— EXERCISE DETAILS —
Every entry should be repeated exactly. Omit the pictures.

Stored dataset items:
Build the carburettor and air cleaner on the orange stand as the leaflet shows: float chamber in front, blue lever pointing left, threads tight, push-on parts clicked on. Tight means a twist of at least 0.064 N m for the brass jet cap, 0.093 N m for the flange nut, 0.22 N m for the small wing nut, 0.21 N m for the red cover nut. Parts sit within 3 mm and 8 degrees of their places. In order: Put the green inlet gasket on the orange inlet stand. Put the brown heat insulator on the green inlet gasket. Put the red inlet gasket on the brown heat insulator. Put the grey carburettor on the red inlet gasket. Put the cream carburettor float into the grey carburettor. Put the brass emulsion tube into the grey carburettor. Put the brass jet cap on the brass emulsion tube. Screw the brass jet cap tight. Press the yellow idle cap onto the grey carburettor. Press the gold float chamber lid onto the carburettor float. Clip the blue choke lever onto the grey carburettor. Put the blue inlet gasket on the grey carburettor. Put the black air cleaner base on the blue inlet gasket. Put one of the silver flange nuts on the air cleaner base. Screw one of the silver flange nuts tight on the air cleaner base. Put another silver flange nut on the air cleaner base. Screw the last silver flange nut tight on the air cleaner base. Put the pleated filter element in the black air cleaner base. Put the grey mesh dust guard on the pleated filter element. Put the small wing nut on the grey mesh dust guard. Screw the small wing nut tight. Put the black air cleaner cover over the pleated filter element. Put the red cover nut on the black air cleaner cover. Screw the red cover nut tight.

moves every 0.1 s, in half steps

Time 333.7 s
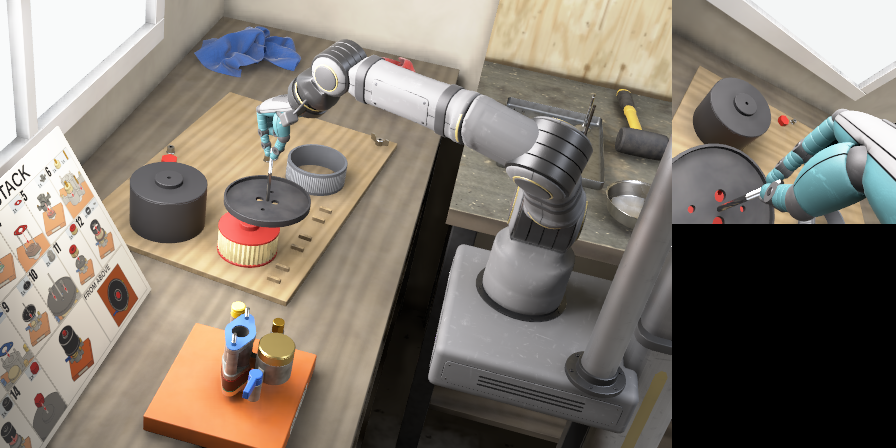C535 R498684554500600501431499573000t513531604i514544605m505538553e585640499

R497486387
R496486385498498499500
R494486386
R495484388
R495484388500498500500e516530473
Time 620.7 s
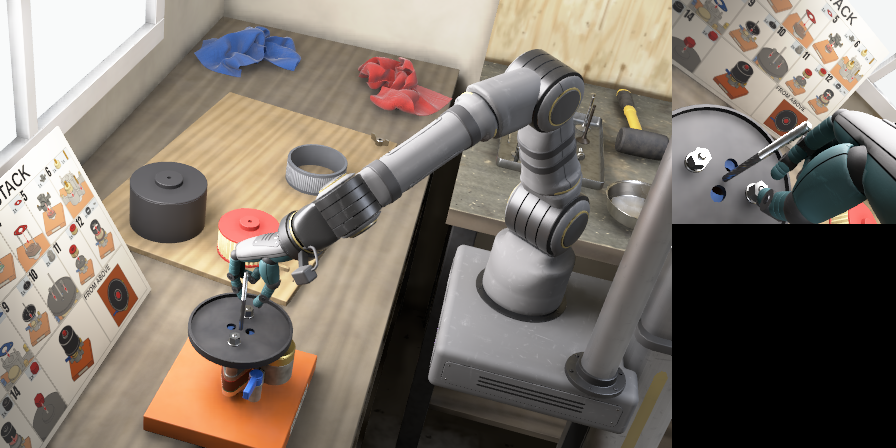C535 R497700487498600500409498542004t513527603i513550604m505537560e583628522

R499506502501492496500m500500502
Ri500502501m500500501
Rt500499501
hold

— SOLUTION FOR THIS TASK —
Build the carburettor and air cleaner on the orange stand as the leaflet shows: float chamber in front, blue lever pointing left, threads tight, push-on parts clicked on. Tight means a twist of at least 0.064 N m for the brass jet cap, 0.093 N m for the flange nut, 0.22 N m for the small wing nut, 0.21 N m for the red cover nut. Parts sit within 3 mm and 8 degrees of their places. In order: Put the green inlet gasket on the orange inlet stand. Put the brown heat insulator on the green inlet gasket. Put the red inlet gasket on the brown heat insulator. Put the grey carburettor on the red inlet gasket. Put the cream carburettor float into the grey carburettor. Put the brass emulsion tube into the grey carburettor. Put the brass jet cap on the brass emulsion tube. Screw the brass jet cap tight. Press the yellow idle cap onto the grey carburettor. Press the gold float chamber lid onto the carburettor float. Clip the blue choke lever onto the grey carburettor. Put the blue inlet gasket on the grey carburettor. Put the black air cleaner base on the blue inlet gasket. Put one of the silver flange nuts on the air cleaner base. Screw one of the silver flange nuts tight on the air cleaner base. Put another silver flange nut on the air cleaner base. Screw the last silver flange nut tight on the air cleaner base. Put the pleated filter element in the black air cleaner base. Put the grey mesh dust guard on the pleated filter element. Put the small wing nut on the grey mesh dust guard. Screw the small wing nut tight. Put the black air cleaner cover over the pleated filter element. Put the red cover nut on the black air cleaner cover. Screw the red cover nut tight.

moves every 0.1 s, in half steps

Time 333.7 s
C535 R498684554500600501431499573000t513531604i514544605m505538553e585640499

R497486387
R496486385498498499500
R494486386
R495484388
R495484388500498500500e516530473
Time 620.7 s
C535 R497700487498600500409498542004t513527603i513550604m505537560e583628522

R499506502501492496500m500500502
Ri500502501m500500501
Rt500499501
hold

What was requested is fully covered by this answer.